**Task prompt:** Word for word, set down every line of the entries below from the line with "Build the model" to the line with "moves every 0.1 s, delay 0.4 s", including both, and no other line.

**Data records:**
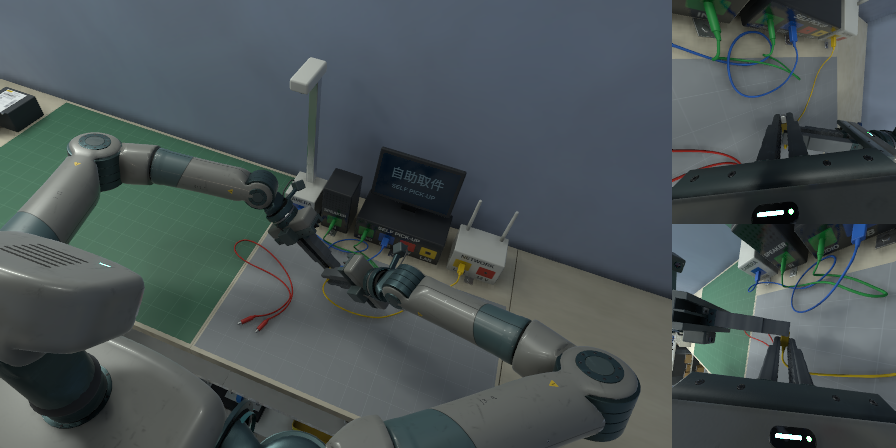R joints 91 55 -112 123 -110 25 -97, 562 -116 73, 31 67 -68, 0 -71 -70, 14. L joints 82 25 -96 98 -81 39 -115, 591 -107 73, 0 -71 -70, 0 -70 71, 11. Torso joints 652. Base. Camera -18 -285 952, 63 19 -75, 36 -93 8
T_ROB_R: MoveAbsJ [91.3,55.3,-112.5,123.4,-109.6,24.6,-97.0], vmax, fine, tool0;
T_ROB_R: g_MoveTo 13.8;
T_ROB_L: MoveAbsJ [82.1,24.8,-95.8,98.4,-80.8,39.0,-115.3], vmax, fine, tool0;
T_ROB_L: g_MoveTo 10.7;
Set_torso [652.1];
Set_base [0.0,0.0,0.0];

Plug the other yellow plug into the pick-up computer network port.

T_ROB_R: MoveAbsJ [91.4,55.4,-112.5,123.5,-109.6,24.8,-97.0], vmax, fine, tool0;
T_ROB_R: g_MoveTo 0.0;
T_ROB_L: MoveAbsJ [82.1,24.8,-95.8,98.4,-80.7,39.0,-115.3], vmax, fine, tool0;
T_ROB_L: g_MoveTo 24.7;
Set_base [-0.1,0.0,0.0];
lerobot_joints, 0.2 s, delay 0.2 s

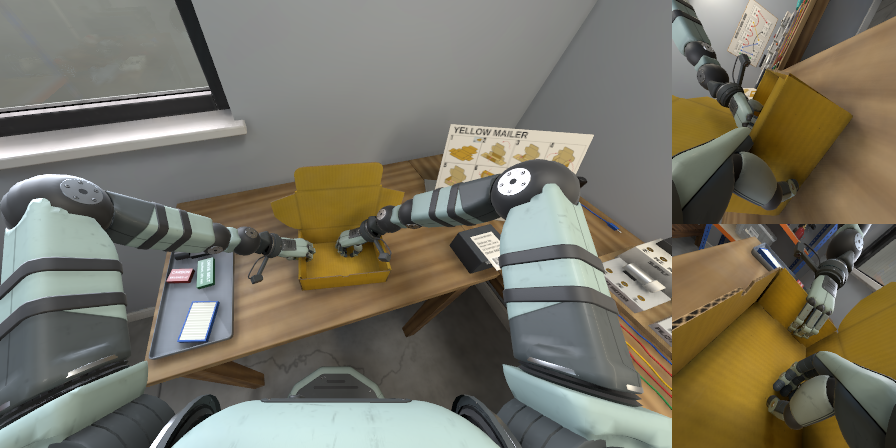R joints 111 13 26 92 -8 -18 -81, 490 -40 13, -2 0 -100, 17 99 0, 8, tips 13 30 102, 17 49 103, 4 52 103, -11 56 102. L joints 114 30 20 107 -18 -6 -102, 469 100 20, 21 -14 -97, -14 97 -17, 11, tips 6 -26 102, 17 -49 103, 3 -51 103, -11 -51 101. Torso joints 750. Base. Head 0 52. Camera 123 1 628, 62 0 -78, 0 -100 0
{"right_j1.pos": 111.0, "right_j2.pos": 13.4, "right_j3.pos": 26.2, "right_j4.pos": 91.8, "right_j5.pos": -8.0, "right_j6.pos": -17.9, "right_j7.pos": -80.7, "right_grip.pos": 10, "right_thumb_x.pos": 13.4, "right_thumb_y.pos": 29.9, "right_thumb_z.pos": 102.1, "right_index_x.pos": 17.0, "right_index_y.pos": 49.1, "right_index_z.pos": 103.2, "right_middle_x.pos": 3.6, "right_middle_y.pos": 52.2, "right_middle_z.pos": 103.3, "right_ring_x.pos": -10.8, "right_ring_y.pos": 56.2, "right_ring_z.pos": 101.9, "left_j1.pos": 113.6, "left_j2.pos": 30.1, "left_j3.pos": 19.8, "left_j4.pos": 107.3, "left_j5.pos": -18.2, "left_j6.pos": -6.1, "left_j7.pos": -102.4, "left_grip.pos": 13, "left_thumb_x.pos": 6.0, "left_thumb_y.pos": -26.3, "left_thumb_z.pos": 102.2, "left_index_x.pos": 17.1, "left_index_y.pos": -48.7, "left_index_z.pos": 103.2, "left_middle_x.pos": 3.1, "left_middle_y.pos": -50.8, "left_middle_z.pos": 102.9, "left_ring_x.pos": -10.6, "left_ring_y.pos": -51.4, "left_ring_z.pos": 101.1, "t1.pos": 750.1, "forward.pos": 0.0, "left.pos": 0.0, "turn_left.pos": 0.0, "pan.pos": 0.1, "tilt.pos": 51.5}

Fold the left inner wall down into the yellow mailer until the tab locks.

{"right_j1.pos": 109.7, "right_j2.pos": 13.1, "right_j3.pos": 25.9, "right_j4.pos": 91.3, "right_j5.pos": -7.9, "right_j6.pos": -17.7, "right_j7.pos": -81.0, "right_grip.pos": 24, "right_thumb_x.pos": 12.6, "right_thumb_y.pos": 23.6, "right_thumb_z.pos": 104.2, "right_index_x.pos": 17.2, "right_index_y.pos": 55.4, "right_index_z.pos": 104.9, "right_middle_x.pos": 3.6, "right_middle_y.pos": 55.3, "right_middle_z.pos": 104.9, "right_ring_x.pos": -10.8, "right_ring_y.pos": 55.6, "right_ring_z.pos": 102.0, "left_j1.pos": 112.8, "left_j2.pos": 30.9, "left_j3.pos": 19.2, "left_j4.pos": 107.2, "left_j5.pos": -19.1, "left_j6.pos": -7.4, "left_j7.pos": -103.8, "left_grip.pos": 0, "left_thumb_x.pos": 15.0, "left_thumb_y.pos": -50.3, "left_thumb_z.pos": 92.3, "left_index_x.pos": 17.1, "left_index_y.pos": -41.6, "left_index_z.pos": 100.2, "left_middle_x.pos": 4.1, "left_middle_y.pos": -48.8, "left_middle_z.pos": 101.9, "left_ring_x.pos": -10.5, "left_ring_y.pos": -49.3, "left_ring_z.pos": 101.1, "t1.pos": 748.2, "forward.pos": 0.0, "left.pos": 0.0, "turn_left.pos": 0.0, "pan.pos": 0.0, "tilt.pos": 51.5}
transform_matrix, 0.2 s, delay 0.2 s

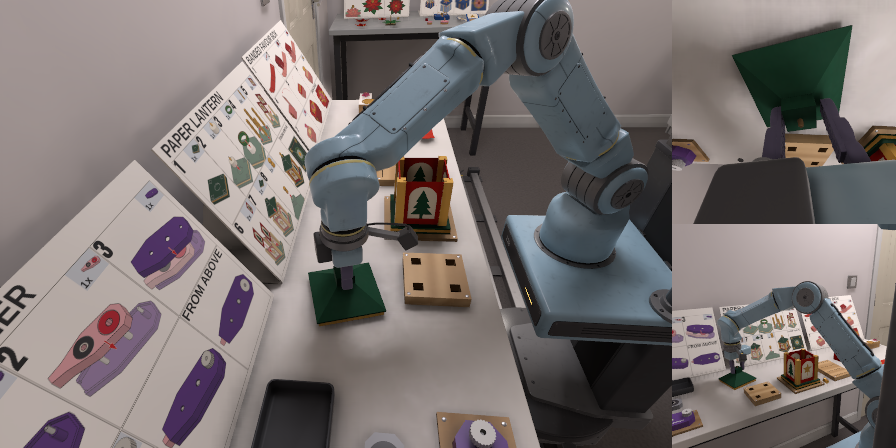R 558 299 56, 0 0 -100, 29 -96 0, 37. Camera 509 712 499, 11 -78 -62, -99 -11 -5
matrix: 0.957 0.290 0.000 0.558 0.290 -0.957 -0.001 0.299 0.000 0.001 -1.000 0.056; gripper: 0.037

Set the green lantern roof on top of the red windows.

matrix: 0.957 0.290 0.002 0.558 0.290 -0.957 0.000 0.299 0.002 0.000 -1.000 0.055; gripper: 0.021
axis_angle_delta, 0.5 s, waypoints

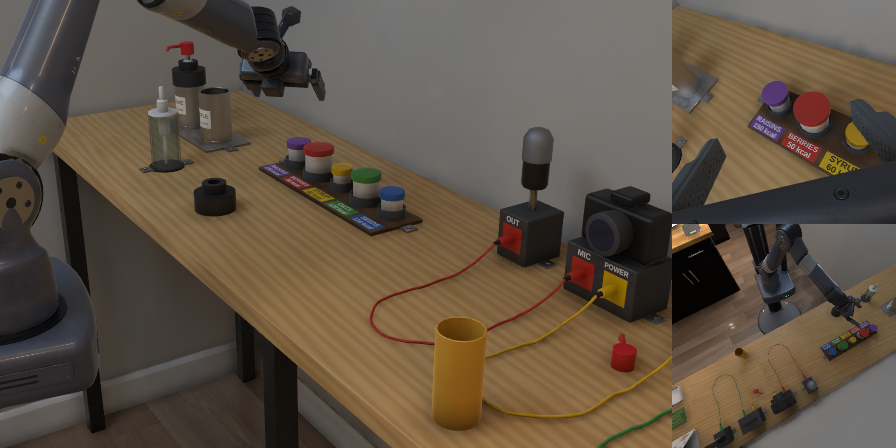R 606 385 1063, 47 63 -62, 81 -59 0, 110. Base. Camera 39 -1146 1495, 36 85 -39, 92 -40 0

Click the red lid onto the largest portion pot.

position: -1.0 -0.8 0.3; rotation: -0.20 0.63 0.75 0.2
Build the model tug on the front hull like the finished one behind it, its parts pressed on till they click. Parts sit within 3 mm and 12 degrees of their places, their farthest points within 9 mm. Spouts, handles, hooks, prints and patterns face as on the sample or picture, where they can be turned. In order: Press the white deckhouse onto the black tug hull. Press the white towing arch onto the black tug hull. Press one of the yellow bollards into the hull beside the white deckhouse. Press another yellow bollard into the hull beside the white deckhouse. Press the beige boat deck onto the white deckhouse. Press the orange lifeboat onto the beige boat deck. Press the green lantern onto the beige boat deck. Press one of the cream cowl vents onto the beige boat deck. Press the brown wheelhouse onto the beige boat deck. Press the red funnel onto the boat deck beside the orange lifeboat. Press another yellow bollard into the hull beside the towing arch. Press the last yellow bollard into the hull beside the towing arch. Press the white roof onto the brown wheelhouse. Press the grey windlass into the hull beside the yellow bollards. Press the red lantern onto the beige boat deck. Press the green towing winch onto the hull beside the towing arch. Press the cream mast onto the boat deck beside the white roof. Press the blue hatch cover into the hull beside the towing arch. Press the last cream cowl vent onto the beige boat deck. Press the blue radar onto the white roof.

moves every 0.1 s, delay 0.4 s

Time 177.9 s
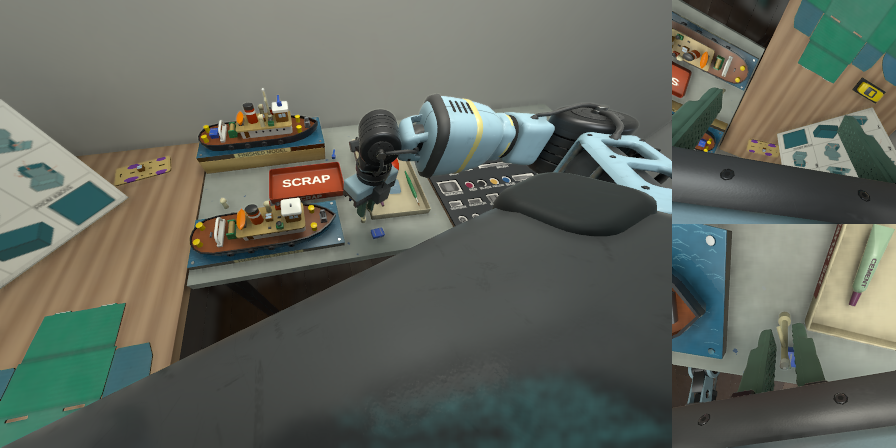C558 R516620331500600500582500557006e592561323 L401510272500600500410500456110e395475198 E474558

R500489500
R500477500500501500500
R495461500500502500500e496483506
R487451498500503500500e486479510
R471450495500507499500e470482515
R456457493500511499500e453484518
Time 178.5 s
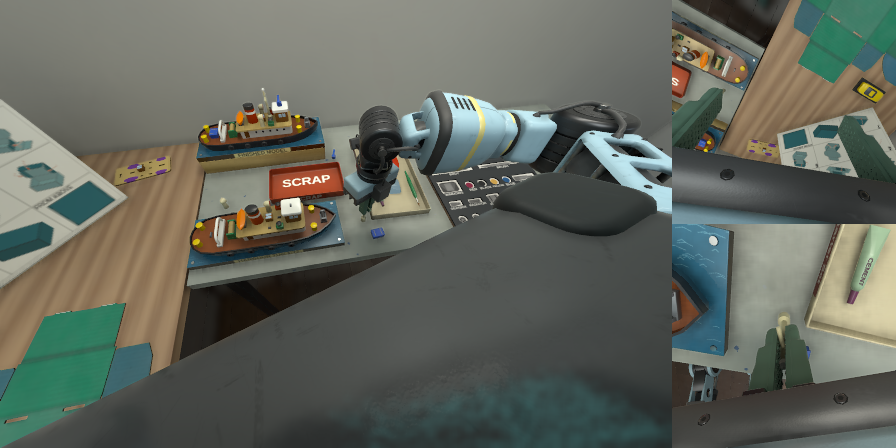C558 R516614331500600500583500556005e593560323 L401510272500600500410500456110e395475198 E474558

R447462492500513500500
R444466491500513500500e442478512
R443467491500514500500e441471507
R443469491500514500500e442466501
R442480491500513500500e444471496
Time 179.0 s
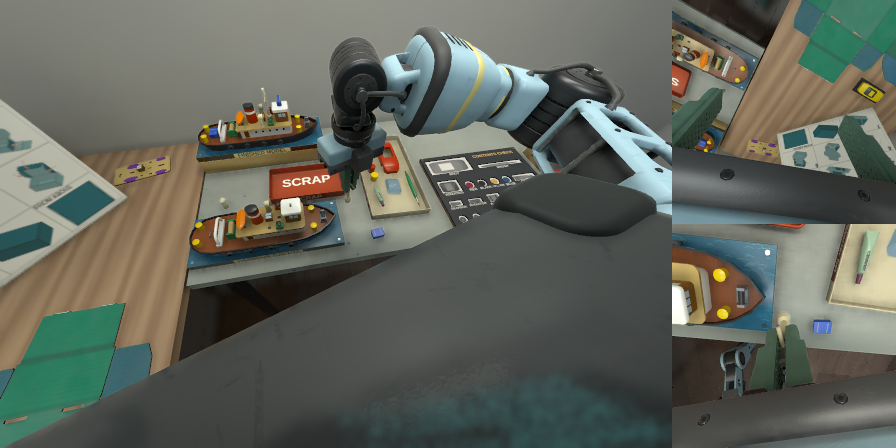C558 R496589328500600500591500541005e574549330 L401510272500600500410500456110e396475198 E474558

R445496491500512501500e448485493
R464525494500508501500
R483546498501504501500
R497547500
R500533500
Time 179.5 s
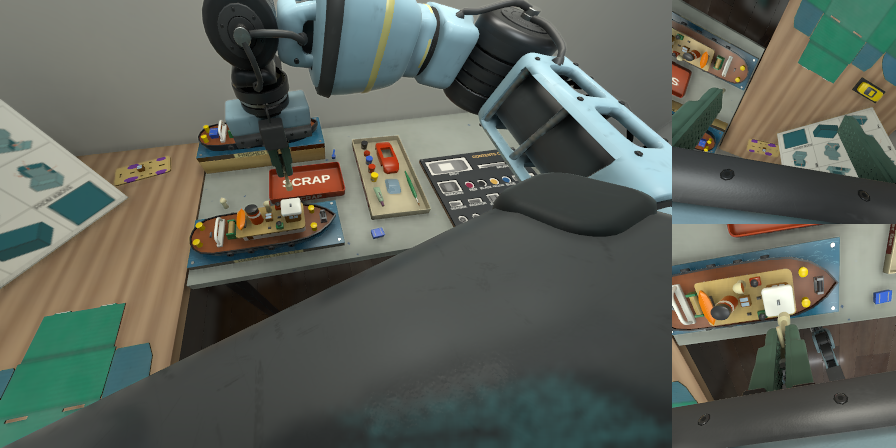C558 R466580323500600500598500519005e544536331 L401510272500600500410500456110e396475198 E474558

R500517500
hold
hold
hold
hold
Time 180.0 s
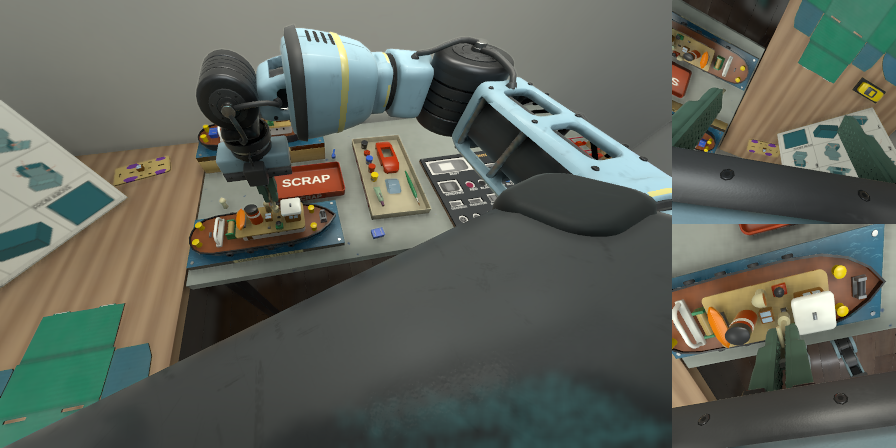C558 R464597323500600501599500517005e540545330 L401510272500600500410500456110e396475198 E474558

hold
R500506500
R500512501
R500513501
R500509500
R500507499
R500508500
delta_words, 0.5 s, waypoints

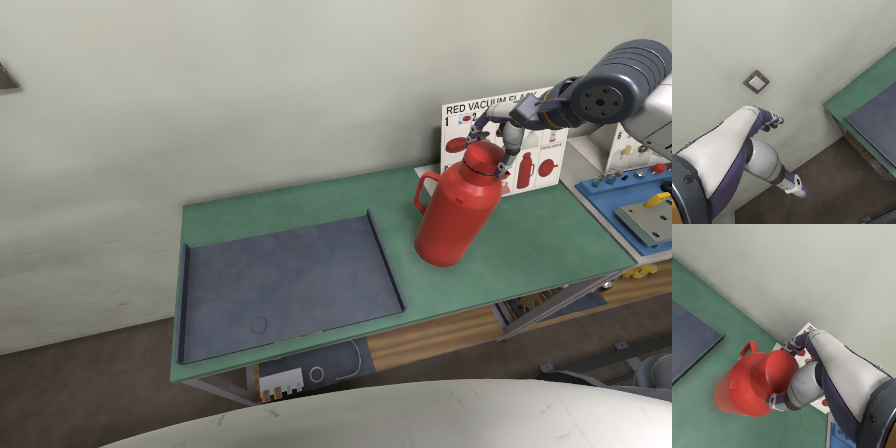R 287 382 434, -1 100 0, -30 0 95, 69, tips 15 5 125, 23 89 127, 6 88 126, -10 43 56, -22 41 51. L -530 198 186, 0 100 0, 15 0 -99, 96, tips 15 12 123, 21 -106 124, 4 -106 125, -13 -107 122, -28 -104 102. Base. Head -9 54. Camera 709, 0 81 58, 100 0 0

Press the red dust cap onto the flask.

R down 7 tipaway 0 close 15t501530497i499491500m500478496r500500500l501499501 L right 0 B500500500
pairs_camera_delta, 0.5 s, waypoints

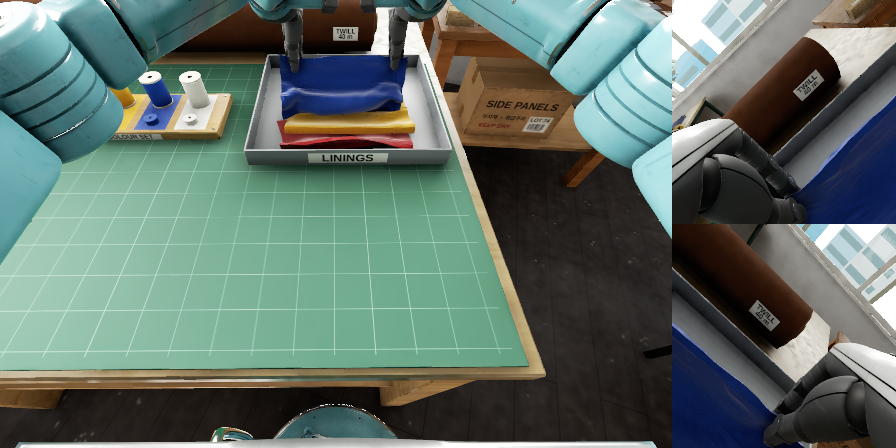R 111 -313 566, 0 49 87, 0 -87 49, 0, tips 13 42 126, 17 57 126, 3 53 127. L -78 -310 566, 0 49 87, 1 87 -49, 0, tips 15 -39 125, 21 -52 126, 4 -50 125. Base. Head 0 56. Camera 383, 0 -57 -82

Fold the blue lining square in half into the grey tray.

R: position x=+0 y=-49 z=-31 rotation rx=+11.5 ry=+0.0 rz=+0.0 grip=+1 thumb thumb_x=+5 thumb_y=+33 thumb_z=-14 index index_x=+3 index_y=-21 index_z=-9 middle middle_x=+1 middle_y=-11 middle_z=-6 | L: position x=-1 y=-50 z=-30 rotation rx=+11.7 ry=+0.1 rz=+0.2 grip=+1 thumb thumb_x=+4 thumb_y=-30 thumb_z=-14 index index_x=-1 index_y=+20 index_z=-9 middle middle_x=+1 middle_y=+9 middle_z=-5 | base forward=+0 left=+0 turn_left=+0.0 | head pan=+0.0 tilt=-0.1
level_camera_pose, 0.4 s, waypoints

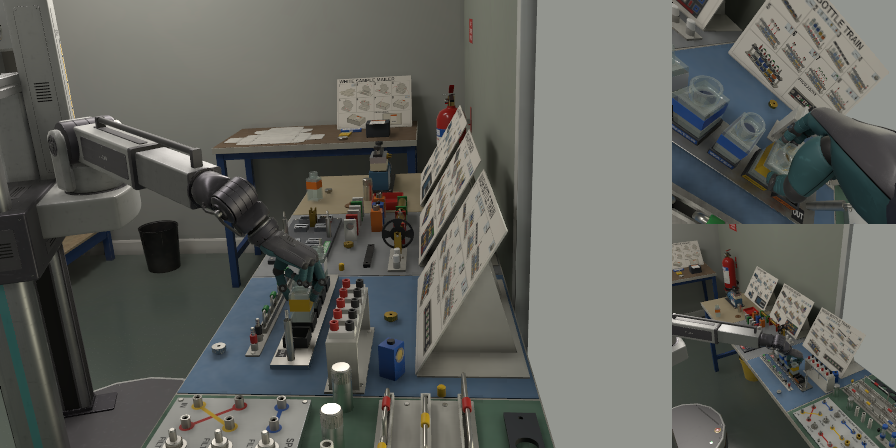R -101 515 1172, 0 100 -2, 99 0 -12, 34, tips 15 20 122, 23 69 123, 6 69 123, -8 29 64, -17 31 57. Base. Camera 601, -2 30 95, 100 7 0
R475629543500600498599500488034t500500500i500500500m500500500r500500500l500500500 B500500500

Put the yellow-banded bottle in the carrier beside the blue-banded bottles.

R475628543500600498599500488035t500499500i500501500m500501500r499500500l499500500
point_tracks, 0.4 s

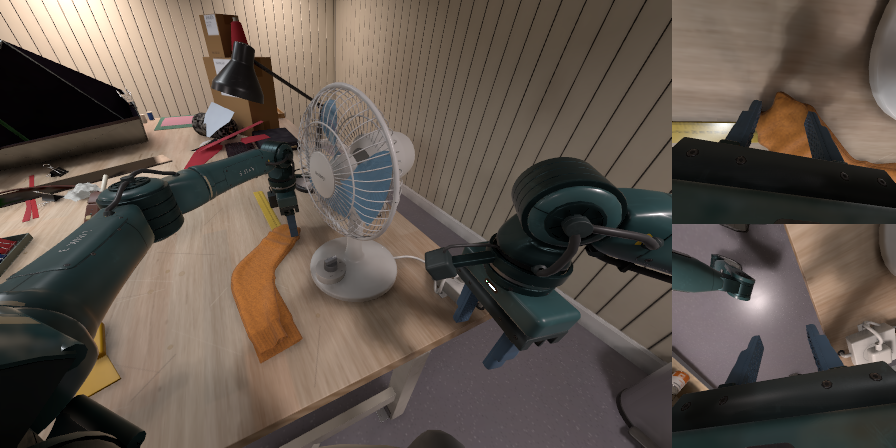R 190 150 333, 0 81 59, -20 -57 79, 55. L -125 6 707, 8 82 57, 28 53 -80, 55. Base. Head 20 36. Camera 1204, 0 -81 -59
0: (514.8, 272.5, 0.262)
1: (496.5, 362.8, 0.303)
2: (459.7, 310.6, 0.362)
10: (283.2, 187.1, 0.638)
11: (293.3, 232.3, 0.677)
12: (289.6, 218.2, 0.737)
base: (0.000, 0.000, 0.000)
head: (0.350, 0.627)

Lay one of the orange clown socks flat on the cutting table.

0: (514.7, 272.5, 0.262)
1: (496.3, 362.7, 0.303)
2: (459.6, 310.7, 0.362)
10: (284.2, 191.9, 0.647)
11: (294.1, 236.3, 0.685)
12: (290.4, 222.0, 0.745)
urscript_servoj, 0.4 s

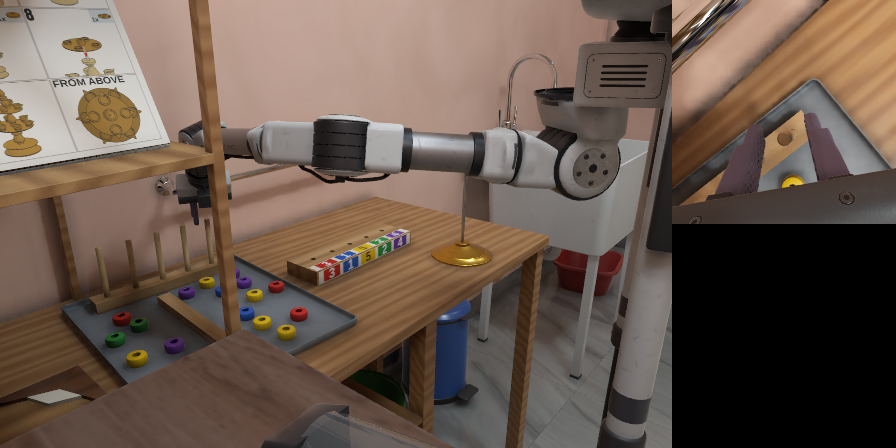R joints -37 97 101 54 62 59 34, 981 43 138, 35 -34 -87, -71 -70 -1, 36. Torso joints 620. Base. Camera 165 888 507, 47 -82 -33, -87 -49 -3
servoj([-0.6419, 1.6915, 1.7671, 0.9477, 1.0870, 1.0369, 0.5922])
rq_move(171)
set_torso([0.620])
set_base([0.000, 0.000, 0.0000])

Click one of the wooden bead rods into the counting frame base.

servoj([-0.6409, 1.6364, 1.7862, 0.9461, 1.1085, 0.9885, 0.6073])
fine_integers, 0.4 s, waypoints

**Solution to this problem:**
Build the model tug on the front hull like the finished one behind it, its parts pressed on till they click. Parts sit within 3 mm and 12 degrees of their places, their farthest points within 9 mm. Spouts, handles, hooks, prints and patterns face as on the sample or picture, where they can be turned. In order: Press the white deckhouse onto the black tug hull. Press the white towing arch onto the black tug hull. Press one of the yellow bollards into the hull beside the white deckhouse. Press another yellow bollard into the hull beside the white deckhouse. Press the beige boat deck onto the white deckhouse. Press the orange lifeboat onto the beige boat deck. Press the green lantern onto the beige boat deck. Press one of the cream cowl vents onto the beige boat deck. Press the brown wheelhouse onto the beige boat deck. Press the red funnel onto the boat deck beside the orange lifeboat. Press another yellow bollard into the hull beside the towing arch. Press the last yellow bollard into the hull beside the towing arch. Press the white roof onto the brown wheelhouse. Press the grey windlass into the hull beside the yellow bollards. Press the red lantern onto the beige boat deck. Press the green towing winch onto the hull beside the towing arch. Press the cream mast onto the boat deck beside the white roof. Press the blue hatch cover into the hull beside the towing arch. Press the last cream cowl vent onto the beige boat deck. Press the blue radar onto the white roof.

moves every 0.1 s, delay 0.4 s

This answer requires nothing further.